The Molotovs ne sortent pas de nulle part. Avant même ce premier album, le duo londonien formé par Mathew et Issey Cartlidge s’est forgé une vraie réputation sur scène, à force de concerts et de premières parties marquantes. Ils ont joué devant des publics venus pour Sex Pistols, Blondie, The Libertines, Iggy Pop ou encore The Damned, et cette école là laisse des traces.

Quand Wasted On Youth arrive, on sent tout de suite que ce disque n’a pas été pensé dans une bulle, mais construit au contact du live, du bruit et de la foule.
L’album va droit au but. Le son est sec, nerveux, sans gras inutile.
Rien ne sonne figé ou trop propre, on a l’impression que chaque titre pourrait être rejoué tel quel sur scène le soir même. Ça joue vite, ça cogne juste, et surtout ça avance sans se poser trop de questions.
Ce qui frappe, c’est l’énergie constante. Même quand le groupe ralentit légèrement, il ne lâche jamais la tension pour autant. La guitare est frontale, les rythmes serrés, et les refrains accrochent sans chercher à flatter. On sent un groupe qui veut faire du bruit maintenant, pas dans dix ans, et qui refuse de se calmer pour rentrer dans un moule. Ce n’est pas un disque qui cherche à réinventer le punk ou le rock britannique, mais plutôt à les faire vivre avec sincérité et urgence.

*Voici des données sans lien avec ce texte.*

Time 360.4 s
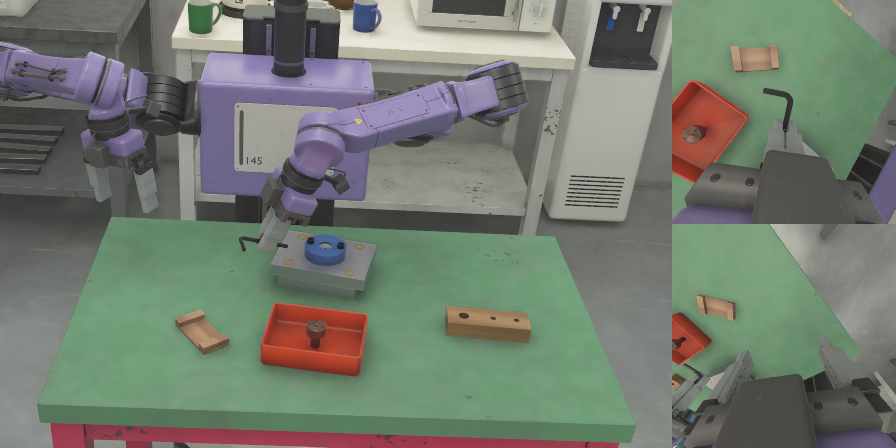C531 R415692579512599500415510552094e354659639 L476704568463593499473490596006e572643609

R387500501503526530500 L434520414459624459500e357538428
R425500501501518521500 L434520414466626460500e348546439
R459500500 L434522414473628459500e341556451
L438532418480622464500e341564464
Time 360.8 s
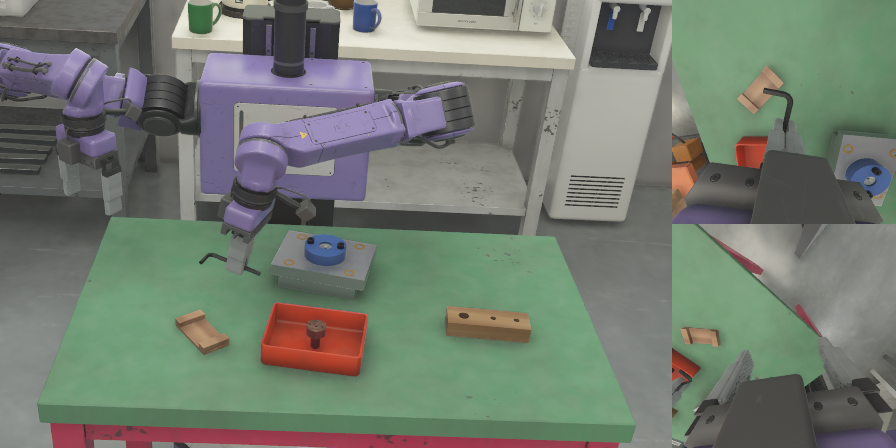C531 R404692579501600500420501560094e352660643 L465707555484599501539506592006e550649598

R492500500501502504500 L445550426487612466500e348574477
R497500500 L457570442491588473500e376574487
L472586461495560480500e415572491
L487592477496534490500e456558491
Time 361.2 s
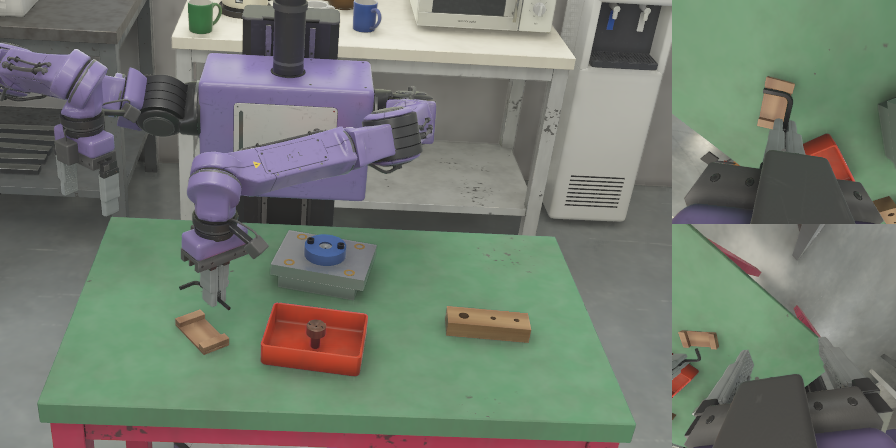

Les textes restent simples, directs, souvent ancrés dans cette sensation d’être jeune, pressé, un peu coincé par ce qui entoure. Il n’y a pas de posture compliquée ni de grandes leçons, juste l’envie de dire les choses franchement, sans filtre. Ça donne des morceaux qui parlent de liberté, de frustration, de désir de mouvement, et ça colle parfaitement à l’énergie du groupe.
Au final, Wasted On Youth ressemble à ce qu’on attend d’un premier album réussi, un disque qui pose les bases, qui montre d’où vient le groupe et où il veut aller, sans tricher ni surjouer. The Molotovs ne donnent pas l’impression de débutants, malgré leur jeune âge 17 et 19 ans, mais au contraire d'être des musiciens déjà aguerris, portés par la scène et par une envie claire de faire du rock vivant, bruyant et sincère. Un album qui se veut imparfait, mais qui sonne juste et c’est ce qui compte le plus.